Die Bundesprüfstelle zwischen Meinungsfreiheit und Jugendschutz

Rechtsradikal reicht nicht

7. Dezember 2017
von Börsenblatt
Bei der Bundesprüfstelle für jugendgefährdende Medien ist Rechtsextremismus an die zweite Stelle der Indizierungsgründe geklettert – obwohl die Messlatte für ein Verbot entsprechender CDs oder Bücher wirklich hoch hängt.

Der britische Musiker Morissey soll jetzt ein "Verschwörungstheoretiker" sein. Er inszeniere sich auf seinem neuen Album als "Apologet des Rechtspopulismus", schrieb die "Süddeutsche Zeitung" jüngst. Ein Fall für die Bundesprüfstelle für jugendgefährdende Medien (BPjM) in Duisdorf bei Bonn? Sicher nicht, mögen Morisseys rassistisch gefärbte Liedzeilen viele Fans auch noch so erschüttern.

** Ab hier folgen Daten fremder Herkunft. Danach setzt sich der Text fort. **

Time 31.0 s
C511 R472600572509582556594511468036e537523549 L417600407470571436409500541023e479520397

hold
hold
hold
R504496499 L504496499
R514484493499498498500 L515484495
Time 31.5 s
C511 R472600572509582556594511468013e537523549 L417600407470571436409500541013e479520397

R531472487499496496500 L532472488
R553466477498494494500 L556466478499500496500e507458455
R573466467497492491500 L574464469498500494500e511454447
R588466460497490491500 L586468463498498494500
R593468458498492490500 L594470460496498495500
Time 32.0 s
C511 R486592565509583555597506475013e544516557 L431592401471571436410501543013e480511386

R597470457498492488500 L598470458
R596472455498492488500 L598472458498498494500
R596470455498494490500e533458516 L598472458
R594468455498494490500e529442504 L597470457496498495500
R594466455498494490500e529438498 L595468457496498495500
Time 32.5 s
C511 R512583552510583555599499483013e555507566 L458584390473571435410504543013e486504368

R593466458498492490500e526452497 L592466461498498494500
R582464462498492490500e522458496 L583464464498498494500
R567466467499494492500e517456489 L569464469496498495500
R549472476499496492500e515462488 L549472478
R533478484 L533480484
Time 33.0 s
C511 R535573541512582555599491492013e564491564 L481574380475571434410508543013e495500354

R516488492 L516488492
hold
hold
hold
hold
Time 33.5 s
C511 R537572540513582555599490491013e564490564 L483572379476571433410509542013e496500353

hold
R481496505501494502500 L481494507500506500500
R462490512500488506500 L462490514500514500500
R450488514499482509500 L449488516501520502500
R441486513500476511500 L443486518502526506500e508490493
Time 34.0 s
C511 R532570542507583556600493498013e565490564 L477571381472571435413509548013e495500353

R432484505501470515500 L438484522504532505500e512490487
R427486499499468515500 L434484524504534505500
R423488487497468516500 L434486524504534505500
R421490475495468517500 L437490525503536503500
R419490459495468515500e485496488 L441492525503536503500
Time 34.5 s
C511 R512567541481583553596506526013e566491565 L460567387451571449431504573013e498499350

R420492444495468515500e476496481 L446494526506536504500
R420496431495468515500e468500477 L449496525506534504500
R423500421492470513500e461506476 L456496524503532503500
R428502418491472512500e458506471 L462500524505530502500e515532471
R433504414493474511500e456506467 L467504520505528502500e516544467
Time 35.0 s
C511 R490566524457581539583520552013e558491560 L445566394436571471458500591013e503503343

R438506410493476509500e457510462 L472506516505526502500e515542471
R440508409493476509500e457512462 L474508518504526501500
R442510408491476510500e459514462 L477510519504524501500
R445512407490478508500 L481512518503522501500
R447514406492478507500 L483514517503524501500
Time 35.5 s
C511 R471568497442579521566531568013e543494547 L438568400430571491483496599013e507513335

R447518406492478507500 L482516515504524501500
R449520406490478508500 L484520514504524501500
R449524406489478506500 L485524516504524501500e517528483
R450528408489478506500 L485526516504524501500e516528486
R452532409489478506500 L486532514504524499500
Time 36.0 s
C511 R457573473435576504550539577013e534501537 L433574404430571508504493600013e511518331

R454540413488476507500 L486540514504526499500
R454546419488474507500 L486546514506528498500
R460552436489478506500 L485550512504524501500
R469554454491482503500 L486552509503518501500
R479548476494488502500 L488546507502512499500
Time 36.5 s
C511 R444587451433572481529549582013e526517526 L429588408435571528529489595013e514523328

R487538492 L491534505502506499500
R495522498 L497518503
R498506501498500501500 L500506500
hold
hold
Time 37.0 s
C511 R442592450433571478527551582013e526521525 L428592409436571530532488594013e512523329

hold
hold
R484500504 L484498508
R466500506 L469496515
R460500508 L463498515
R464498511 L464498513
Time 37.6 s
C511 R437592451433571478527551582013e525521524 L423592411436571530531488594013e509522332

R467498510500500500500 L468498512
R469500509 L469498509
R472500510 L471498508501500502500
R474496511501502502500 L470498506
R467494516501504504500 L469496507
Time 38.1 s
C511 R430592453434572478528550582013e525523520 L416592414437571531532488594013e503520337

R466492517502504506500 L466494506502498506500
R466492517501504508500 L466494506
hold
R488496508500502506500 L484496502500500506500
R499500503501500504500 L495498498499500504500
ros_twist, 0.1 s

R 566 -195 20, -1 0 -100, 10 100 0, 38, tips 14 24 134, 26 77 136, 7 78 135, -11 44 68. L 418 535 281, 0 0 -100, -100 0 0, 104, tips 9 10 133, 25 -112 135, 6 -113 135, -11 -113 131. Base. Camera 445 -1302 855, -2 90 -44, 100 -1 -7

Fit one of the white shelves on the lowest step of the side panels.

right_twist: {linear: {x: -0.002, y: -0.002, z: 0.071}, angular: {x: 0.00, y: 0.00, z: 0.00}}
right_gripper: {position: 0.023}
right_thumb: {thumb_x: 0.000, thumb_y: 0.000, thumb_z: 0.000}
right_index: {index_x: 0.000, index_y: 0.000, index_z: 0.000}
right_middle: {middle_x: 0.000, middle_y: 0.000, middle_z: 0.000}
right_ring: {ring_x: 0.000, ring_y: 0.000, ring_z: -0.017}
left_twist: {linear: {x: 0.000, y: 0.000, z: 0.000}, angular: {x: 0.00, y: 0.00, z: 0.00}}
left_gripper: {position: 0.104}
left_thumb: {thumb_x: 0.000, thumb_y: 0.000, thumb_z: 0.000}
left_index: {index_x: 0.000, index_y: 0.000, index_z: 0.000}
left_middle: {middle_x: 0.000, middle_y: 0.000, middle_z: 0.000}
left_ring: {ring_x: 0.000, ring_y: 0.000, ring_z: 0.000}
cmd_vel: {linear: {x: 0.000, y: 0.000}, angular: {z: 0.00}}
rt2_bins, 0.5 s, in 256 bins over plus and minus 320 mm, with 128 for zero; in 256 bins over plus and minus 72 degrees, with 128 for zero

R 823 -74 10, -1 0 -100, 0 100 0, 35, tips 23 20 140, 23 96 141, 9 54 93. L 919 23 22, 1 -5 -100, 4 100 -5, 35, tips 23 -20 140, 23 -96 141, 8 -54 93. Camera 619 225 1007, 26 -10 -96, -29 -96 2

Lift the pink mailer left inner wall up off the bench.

"Vor Jahren wusste man auf Anhieb, welche politische Gesinnung hinter einem Liedtext steckt", sagt Martina Hannak-Meinke, Vorsitzende der Bundesprüfstelle. Heute müsse man viel genauer prüfen – und stärker zwischen dem Tatbestand der Jugendgefährdung einerseits und der Freiheit auf Meinungsäußerung ­beziehungsweise Kunstfreiheit andererseits abwägen. Indiziert werden von der BPjM Medien, die

  • verrohende Wirkung haben,
  • zur Gewalttätigkeit oder zu Verbrechen anreizen,
  • zu Rassenhass anreizen,
  • selbstzweckhafte, detaillierte Gewaltdarstellungen enthalten,
  • Selbstjustiz nahelegen,
  • das Scham- und Sittlichkeitsgefühl gröblich verletzen.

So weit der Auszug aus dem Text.